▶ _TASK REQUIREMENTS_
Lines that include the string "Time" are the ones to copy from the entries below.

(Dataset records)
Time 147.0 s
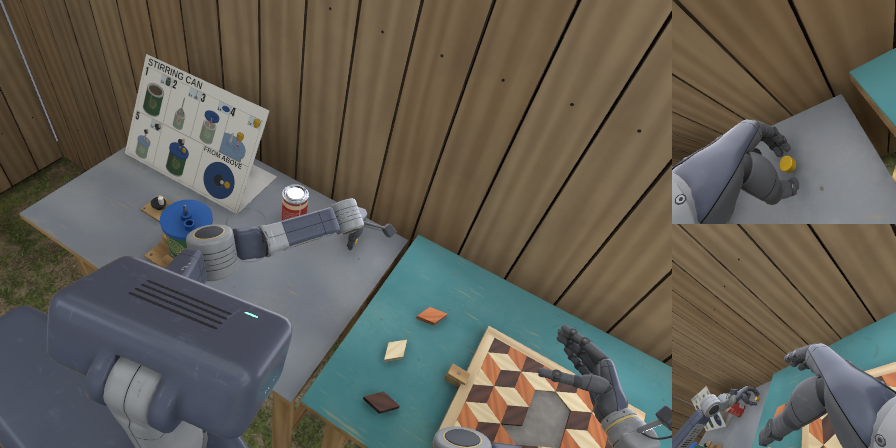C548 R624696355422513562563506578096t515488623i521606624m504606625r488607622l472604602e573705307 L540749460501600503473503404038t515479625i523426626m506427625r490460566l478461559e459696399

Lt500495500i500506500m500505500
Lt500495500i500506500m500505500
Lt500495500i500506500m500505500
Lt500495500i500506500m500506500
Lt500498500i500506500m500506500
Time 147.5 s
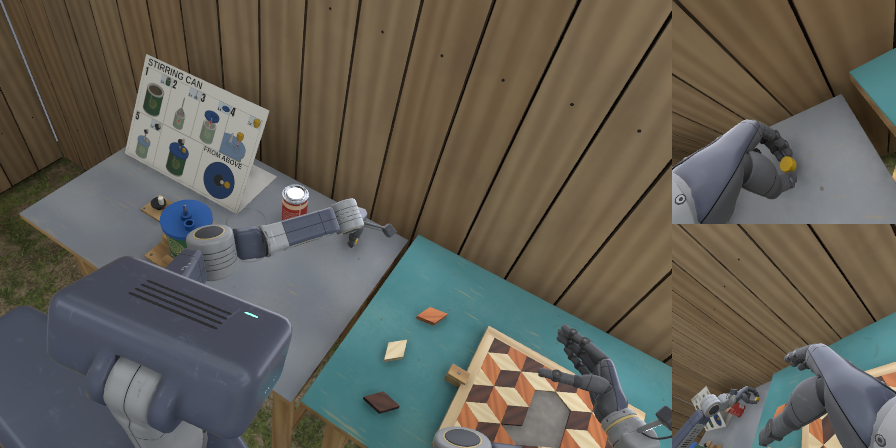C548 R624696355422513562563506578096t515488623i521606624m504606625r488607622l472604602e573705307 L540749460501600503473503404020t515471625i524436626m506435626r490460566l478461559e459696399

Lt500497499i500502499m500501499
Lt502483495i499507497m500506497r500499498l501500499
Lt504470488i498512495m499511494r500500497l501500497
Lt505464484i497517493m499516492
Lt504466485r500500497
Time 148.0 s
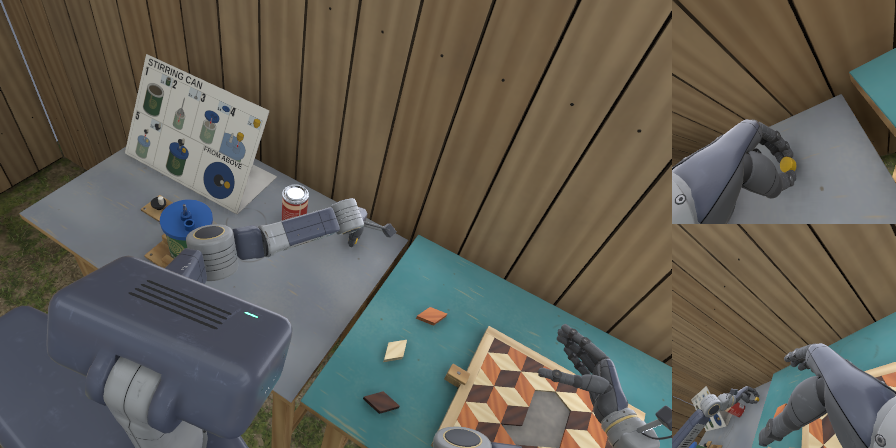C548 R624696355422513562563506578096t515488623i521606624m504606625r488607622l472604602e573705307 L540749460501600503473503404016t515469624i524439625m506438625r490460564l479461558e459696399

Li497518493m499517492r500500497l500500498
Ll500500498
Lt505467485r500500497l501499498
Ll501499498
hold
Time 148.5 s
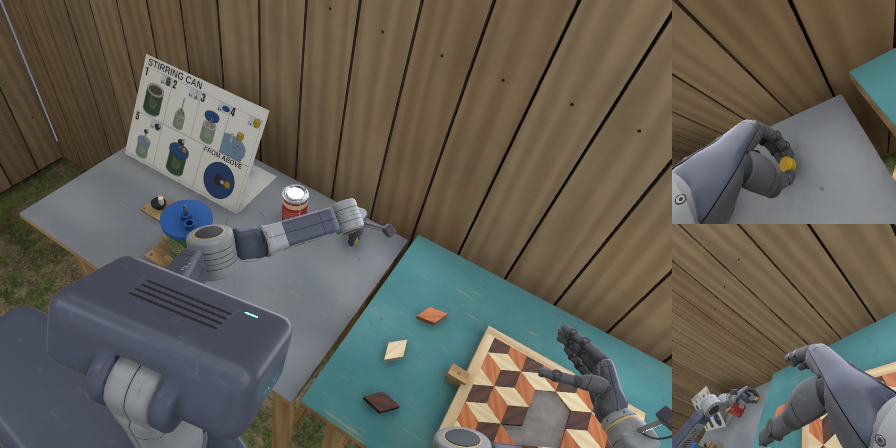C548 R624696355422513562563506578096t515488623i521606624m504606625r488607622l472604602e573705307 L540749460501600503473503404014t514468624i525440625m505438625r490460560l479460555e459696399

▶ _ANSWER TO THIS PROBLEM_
Time 147.0 s
Time 147.5 s
Time 148.0 s
Time 148.5 s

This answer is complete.